Kitap okursanız  başkalarının düşüncelerini de göz önünde bulundurmayı ihmal etmezsiniz. Kendi düşüncelerinizden vaz geçmeyip, başkalarının düşüncelerini de göz önünde bulundurarak kıyaslama yapabilirsiniz. Bir sürü ruha ve bilgeliğe bürünebilirsiniz. Hiçbir zaman akıl sır edemeyeceğiniz olaylara soyut tanıklık edebilir, asla tanıyamayacağınız insanların yaşamlarını görürsünüz. Toplumda kadın olmayı, erkek olmayı öğrenirsiniz. Benim düşünceme göre; hiç tanışmadığı karakterlerle özdeşleşebilen biri, çevresindeki insanlarla çok daha rahat iletişim sağlayabilir ve iyi bir empat olarak olaylara karşısındakinin açısından bakabilir.

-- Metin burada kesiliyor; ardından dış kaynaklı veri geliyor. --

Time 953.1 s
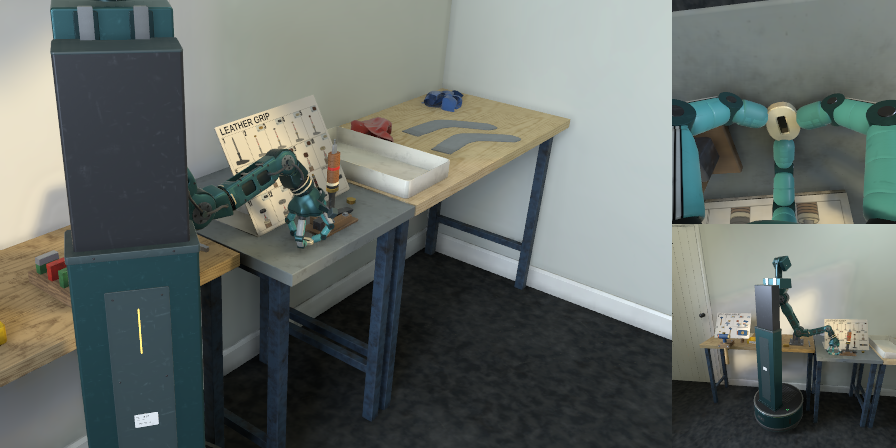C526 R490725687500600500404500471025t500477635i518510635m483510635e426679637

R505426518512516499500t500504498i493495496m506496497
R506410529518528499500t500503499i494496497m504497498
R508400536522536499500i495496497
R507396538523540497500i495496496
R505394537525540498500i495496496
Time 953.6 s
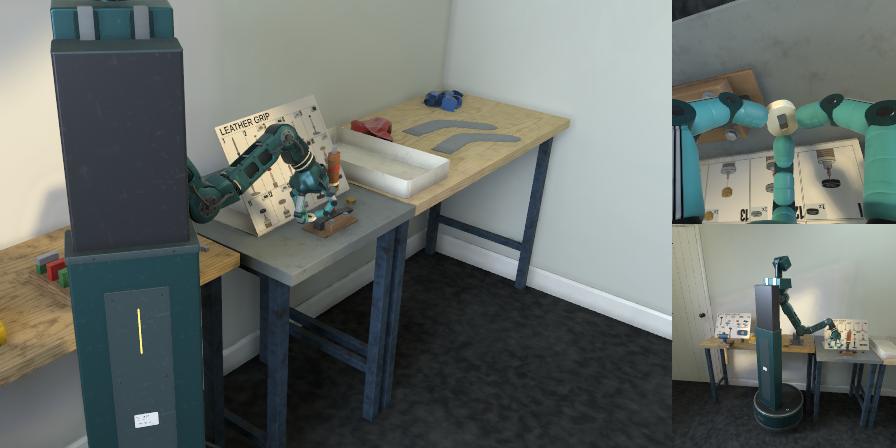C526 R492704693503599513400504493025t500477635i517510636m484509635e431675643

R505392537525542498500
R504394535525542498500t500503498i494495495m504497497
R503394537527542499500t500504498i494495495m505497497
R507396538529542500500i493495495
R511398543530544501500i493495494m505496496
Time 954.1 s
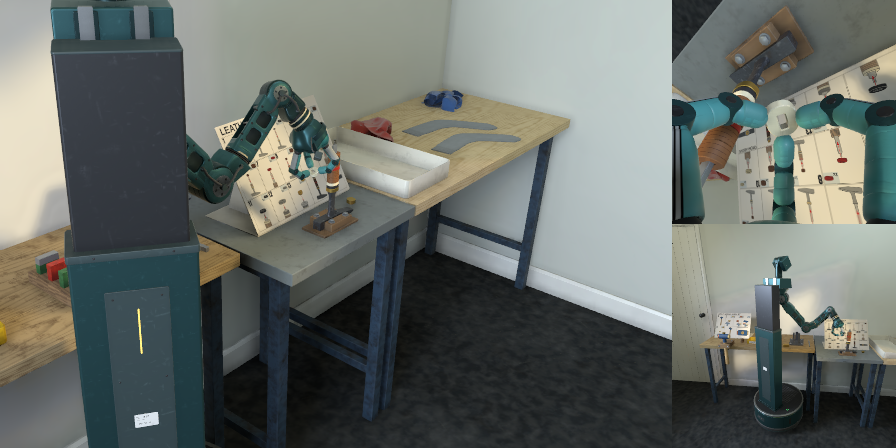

Ancak ne bulursanız da okumayın. “yeşilin 86 biçimi” , “kurtadam kont ile vampir düşes” , “şeytana salladım” , “amin dedim sevdi” , “çilek kokulu mumsu hikayeler” , “gidersen düşerim” tarzı kitapları  mesela…. Kitapların altlarını da çizmeyin, çünkü iz bırakan kitap cümleleri altını çizip yeşil, mavi, kırmızıya boyadığınız, her yerine notlar aldığınız kitaplardan değil, okuyup unutamadığınız cümlelerden oluşur.

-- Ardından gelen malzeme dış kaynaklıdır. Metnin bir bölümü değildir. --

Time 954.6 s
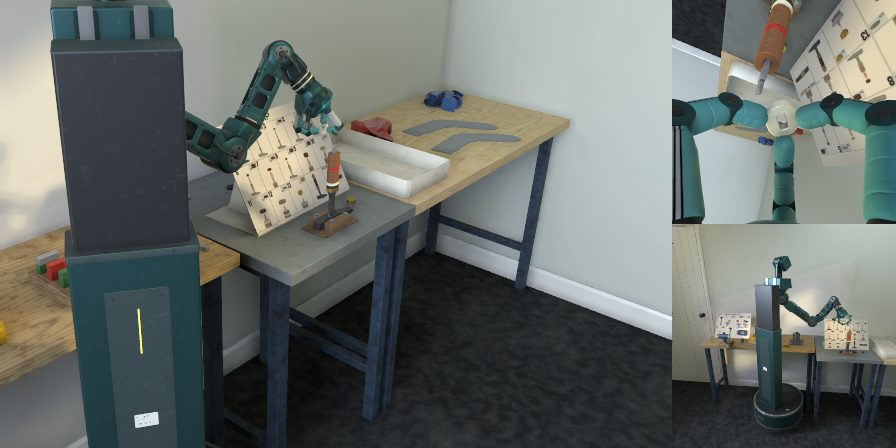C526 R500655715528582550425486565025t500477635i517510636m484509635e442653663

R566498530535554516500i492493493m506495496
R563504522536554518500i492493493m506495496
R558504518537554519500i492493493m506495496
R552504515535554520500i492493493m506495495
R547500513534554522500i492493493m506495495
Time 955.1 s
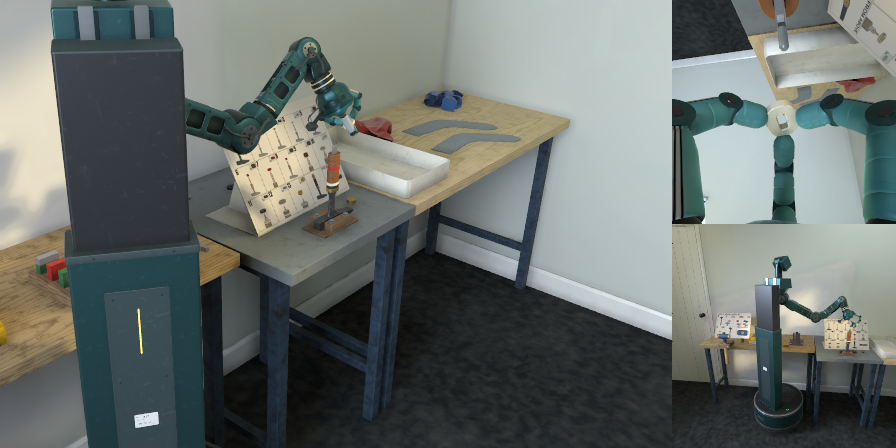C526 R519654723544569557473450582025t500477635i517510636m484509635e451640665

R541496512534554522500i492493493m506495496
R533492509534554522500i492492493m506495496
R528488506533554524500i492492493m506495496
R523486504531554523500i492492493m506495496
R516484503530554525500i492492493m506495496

Jack London ünlü “Deniz Kurdu” kitabında Kaptan Larse’ye şöyle söyletir; “keşke kitaplarla hiç tanışmasaydım.” Çünkü sistemlerin iç yüzünü görürsün, aytıntılarını görürsün, için kalkar, sinirlenirsin, üzülürsün, kızarsın. Kendini çaresiz hissedersin ama vazgeçemezsin, daha da çok okursun. En fazla çıldırırsın ve Spinoza’nın ünlü lafına gelirsin “ignorantia non est argumentum” –cehalet bir argüman değildir.” Ama maalesef ülkemizde Ignorantia est beatum” yani  “cehalet mutluluktur”. Okuyan insan empati kurar ve olaylar arasındaki bağlantıyı irdeleyerek fevri davranmaz. Ancak geleceği düşünebilmek, kimsenin zarar görmesini istememek, bunu yaparken de kendinden ödün vermek, doğruyu ve gerçeği bilebilmek, ülke ve insanlar için yararlı olanı bilmek toplumumuzda sevilmeyen bir alışkanlıktır. siz ne denli kanıt ve belgelerle, okuduklarınızla konuşursanız konuşun, birileri kulaktan dolma bilgilerle sizi alt etmeye çalışarak ilkel egosunu tatmin etmeye çalışacaktır. Başlıkta da dediğimiz gibi bu kadar kitap okuduk ve hayatı anladık biz. Doğru ile yanlışı herhangi bir dogmaya yer vermeden direk olarak gerçekler ve kanıtlarla kabul ettik. Kişileri o an içinde bulundukları ruh hallerini analiz ederek yargıladık ve daima iyi ve güzel sonuçlar bekledik. O kadar kitap okuduk ta ne oldu biliyor musunuz? biz olduk…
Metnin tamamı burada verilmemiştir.